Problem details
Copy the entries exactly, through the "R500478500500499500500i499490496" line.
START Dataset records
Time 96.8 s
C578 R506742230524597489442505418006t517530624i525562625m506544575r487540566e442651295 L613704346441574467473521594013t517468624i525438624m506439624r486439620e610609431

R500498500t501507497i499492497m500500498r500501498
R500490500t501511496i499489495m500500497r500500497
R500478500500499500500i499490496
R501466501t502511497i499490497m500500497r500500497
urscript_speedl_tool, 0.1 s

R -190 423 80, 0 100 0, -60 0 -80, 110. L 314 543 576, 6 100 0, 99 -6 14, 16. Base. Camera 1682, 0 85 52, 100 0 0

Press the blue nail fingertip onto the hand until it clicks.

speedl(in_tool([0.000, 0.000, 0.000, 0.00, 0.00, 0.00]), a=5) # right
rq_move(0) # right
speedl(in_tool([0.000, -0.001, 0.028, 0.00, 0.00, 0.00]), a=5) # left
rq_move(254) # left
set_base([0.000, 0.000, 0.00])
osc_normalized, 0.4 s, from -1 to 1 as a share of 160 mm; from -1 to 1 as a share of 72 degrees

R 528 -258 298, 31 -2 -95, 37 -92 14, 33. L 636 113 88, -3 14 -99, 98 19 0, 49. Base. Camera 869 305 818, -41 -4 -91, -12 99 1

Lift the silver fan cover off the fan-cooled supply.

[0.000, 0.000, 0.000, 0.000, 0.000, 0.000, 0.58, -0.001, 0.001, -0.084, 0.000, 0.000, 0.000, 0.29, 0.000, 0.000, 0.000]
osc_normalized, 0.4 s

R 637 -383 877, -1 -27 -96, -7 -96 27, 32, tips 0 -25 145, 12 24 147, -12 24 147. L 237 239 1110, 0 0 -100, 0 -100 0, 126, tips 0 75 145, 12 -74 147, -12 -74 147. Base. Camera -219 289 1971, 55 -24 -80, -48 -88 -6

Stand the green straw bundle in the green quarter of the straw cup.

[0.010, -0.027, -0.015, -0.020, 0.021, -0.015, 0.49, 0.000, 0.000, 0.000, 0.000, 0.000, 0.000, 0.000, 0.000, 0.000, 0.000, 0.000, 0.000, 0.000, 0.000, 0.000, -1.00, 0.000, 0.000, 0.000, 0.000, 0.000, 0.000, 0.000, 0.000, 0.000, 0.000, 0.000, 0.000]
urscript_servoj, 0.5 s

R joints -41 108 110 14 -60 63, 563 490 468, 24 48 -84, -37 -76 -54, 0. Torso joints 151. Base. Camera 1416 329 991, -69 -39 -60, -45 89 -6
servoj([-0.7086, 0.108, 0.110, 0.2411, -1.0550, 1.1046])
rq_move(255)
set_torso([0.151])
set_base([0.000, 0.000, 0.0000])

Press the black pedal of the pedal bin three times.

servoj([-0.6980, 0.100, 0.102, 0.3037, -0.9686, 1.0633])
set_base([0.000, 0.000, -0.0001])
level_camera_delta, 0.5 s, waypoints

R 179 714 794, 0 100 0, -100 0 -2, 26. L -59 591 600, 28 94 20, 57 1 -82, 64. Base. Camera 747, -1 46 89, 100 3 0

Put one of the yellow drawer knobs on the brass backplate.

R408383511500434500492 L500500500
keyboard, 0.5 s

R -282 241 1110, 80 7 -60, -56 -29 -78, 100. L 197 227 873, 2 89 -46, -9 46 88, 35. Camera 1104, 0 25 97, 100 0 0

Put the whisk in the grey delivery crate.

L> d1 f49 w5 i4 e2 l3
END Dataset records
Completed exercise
Time 96.8 s
C578 R506742230524597489442505418006t517530624i525562625m506544575r487540566e442651295 L613704346441574467473521594013t517468624i525438624m506439624r486439620e610609431

R500498500t501507497i499492497m500500498r500501498
R500490500t501511496i499489495m500500497r500500497
R500478500500499500500i499490496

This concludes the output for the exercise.